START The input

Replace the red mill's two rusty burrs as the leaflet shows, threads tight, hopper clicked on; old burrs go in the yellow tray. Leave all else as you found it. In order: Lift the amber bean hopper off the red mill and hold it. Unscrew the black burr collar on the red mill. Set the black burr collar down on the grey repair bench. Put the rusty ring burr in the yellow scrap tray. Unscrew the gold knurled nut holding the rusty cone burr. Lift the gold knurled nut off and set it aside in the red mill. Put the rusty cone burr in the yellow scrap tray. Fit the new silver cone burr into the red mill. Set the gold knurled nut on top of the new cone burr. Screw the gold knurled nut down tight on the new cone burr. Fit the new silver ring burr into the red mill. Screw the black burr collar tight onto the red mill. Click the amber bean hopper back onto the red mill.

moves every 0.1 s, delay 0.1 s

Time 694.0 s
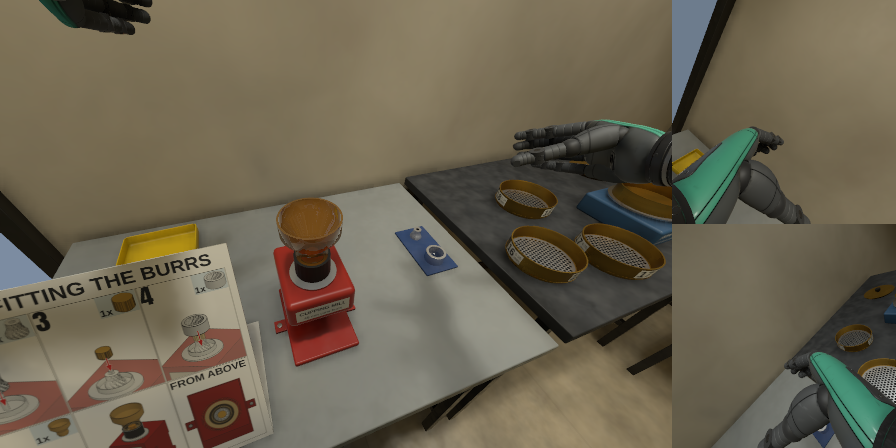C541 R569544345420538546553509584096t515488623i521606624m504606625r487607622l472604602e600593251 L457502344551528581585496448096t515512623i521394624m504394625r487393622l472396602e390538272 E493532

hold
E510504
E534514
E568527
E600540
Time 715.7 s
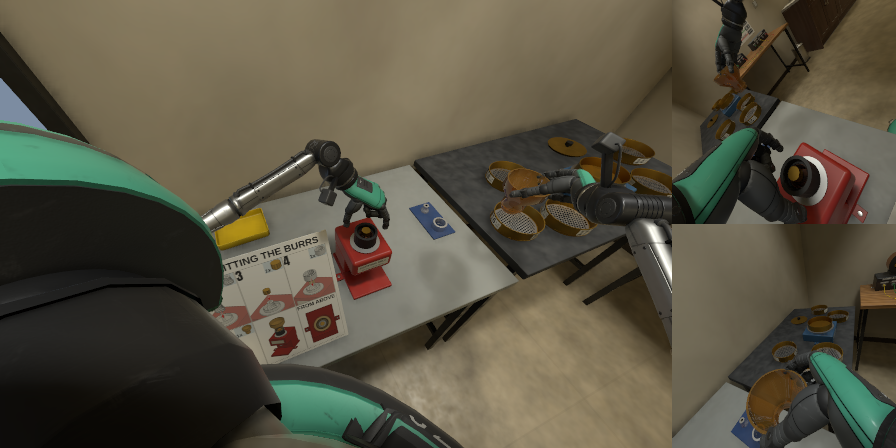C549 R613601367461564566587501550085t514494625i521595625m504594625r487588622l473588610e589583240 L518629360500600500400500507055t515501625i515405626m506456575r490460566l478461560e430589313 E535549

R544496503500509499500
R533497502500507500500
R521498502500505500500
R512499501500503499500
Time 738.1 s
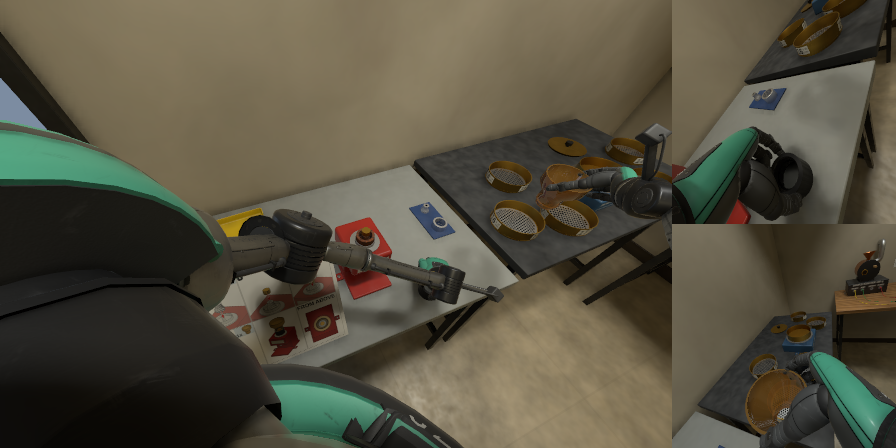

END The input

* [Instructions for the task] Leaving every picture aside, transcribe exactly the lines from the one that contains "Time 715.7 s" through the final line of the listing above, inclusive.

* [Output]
Time 715.7 s
C549 R613601367461564566587501550085t514494625i521595625m504594625r487588622l473588610e589583240 L518629360500600500400500507055t515501625i515405626m506456575r490460566l478461560e430589313 E535549

R544496503500509499500
R533497502500507500500
R521498502500505500500
R512499501500503499500
Time 738.1 s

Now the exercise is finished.